Health
DeltaMut: An Integrative Database of AlphaFold2-Derived Missense Variant Structures
Key Points
The widespread use of next-generation sequencing has led to a surge in the number of identified variants with uncertain effects on protein function. These variants pose a significant challenge in diagnostics and hinder patient treatment strategies. Numerous variant effect predictors (VEPs) are available to assess variant impact, but they primarily rely on sequence-derived information.

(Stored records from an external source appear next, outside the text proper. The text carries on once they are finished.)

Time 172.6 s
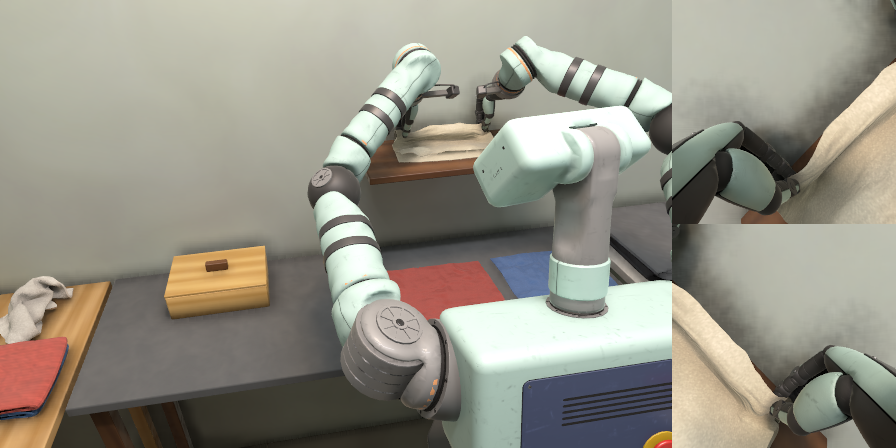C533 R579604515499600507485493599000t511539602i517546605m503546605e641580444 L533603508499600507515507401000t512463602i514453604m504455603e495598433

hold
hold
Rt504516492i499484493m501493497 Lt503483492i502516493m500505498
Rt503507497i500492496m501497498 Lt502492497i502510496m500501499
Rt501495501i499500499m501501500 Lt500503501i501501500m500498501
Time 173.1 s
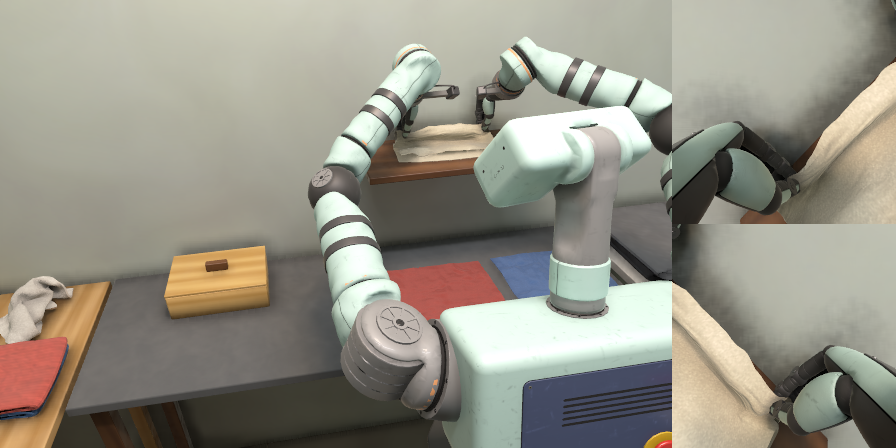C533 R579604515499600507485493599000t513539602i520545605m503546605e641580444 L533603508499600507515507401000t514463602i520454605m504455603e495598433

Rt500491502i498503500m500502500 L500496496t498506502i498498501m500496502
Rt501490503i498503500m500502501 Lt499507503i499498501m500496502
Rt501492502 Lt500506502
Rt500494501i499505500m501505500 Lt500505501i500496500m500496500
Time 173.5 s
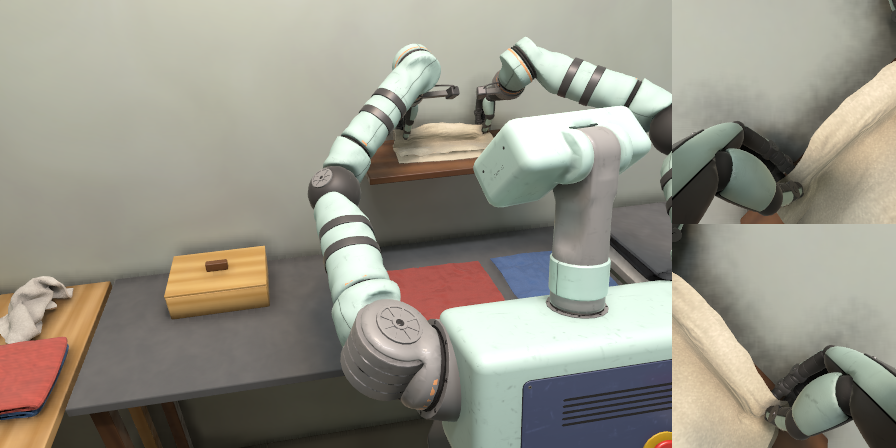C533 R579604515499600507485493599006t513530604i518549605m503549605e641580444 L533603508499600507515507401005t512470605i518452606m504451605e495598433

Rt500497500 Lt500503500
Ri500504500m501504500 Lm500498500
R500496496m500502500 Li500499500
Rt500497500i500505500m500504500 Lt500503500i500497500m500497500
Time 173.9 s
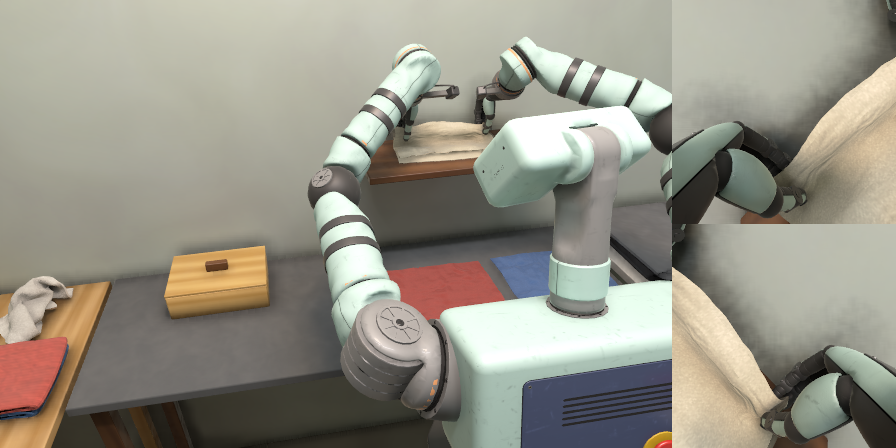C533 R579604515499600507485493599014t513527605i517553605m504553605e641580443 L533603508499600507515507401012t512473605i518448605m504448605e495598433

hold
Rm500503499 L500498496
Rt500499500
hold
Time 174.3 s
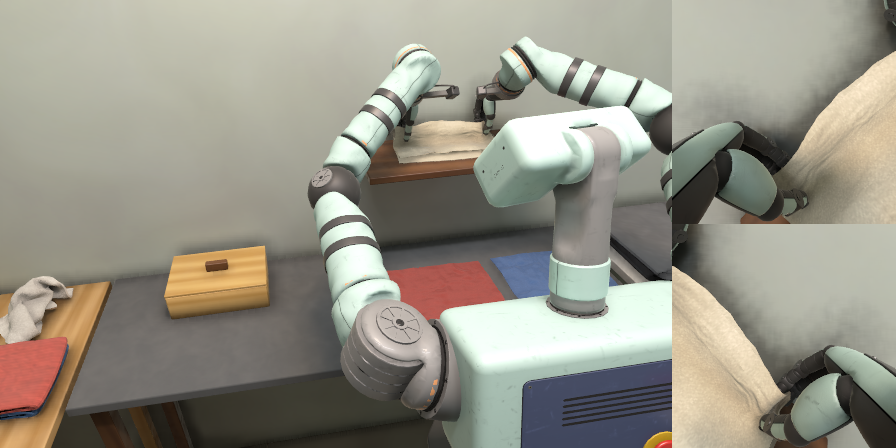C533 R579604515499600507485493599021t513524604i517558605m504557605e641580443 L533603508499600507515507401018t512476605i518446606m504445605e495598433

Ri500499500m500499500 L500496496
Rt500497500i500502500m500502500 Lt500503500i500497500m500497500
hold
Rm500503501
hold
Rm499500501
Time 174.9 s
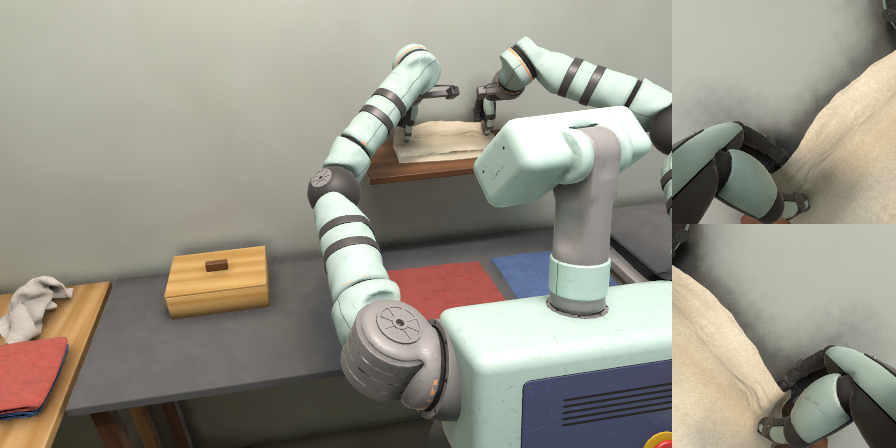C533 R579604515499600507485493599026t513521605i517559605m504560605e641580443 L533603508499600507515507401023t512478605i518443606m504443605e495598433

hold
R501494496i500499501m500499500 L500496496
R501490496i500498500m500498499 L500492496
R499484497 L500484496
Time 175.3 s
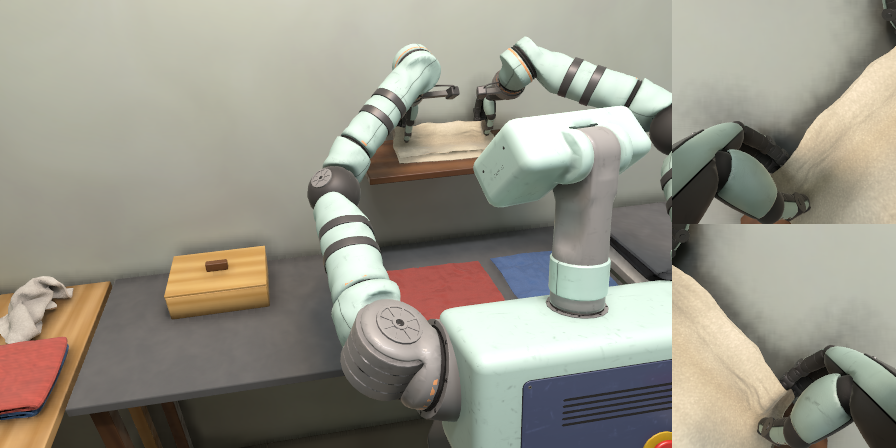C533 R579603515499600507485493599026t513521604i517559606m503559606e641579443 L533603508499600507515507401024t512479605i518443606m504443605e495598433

The widespread use of next-generation sequencing has led to a surge in the number of identified variants with uncertain effects on protein function. These variants pose a significant challenge in diagnostics and hinder patient treatment strategies. Numerous variant effect predictors (VEPs) are available to assess variant impact, but they primarily rely on sequence-derived information. The recent development of AlphaFold2 has raised questions about whether information retrieved from wild-type or predicted structures of missense variants can improve the predictive power of these algorithms. While the AlphaFold Protein Structure Database serves as a valuable resource for wild-type protein structures, a large-scale collection of missense variant structures is not available, limiting current efforts to wild-type conformations and a handful of modeled variants. To address this limitation, we developed DeltaMut, a comprehensive database containing over 77,000 protein structures, including 65,000 pathogenic and neutral missense variants. All structural models were generated using ParaFold, a high-performance computing-optimized implementation of AlphaFold2. The large-scale and systematic generation of variant protein structures distinguish DeltaMut as a unique resource for both expansive statistical studies and detailed, case-specific investigations of variant-induced structural changes. Furthermore, the DeltaMut database is freely accessible without registration.